Mirza turut meyakini bahwa optimisme terhadap ekonomi sudah lebih baik di semester II nantinya. "Kita sudah selesai pemilu, suku bunga sudah turun, biasanya itu akan bangkitkan optimisme untuk meningkatkan aktivitas ekonomi," ucap dia.
Selain itu, ia mengatakan bahwa pelonggaran kebijakan moneter yang bisa dilakukan BI nantinya tak hanya dari suku bunga acuan. Namun dapat pula dari sisi Giro Wajib Minimum (GWM) atau kebijakan makroprudensial yang akomodatif.
(Baca: Sri Mulyani Nilai Penurunan Suku Bunga Acuan Akan Pacu Investasi)

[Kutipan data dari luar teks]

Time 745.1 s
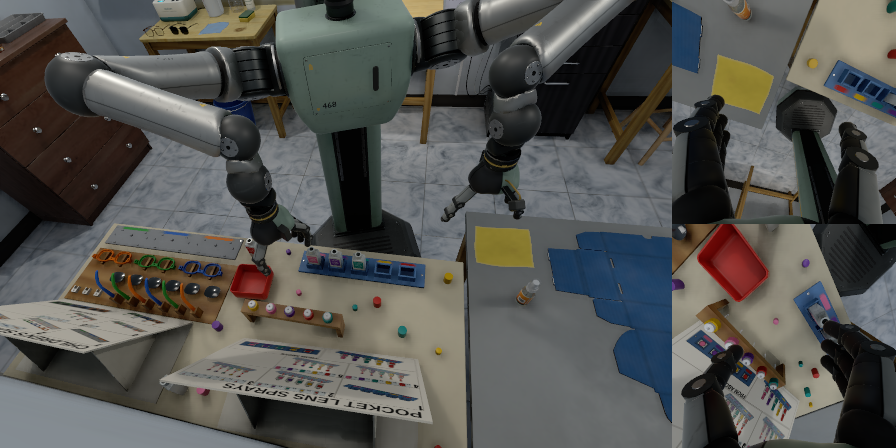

Utang Luar Negeri Tumbuh Melambat
BI mencatat utang luar negeri (ULN) masih menjadi salah satu sumber terbesar pembiayaan perekonomian dalam negeri. Tercatat pembiayaan perekonomian melalui utang itu per Juni 2019 mencapai Rp 2.133 triliun.
Mirza mengatakan, utang luar negeri menjadi sumber pembiayaan kedua terbesar setelah kredit bank umum. "Jadi, bisa enggak negara ini hidup tanpa utang luar negeri? Negara kita butuh (ULN) agar bisa menopang perekonomian saat ini," katanya.
Ia pun menambahkan kebutuhan utang ini sangat penting guna menjaga perekonomian. Adapun sumber pembiayaan melalui ULN tercatat meningkat 10,5% dibanding Juni 2018 sebesar Rp 1.930 triliun. Tetapi, pertumbuhannya melambat, dari 14,5% menjadi 10,5% secara tahunan (year on year/yoy).
(Baca: BI: Utang Luar Negeri Indonesia pada Mei 2019 Tumbuh Melambat 7,4%)
Sebagi informasi, sumber pembiayaan perekonomian pertama di Indonesia saat ini yakni melalui kredit bank umum. Tercatat, sumber pembiayaan perekonomian dari kredit bank umum hingga Juni 2019 yaitu sebesar Rp 5.228 triliun dari total Rp 9.093 triliun pembiayaan perekonomian secara keseluruhan.
Sementara, sumber pembiayaan perekonomian selanjutnya adalah pasar modal yang menyumbangkan sebesar Rp 922 triliun, disusul industri keuangan non bank (IKNB) yang menyumbangkan Rp 698 triliun. Kemudian, disusul kredit BPR yang menyumbangkan Rp 105 triliun dan fintech sebesar Rp 8,3 triliun.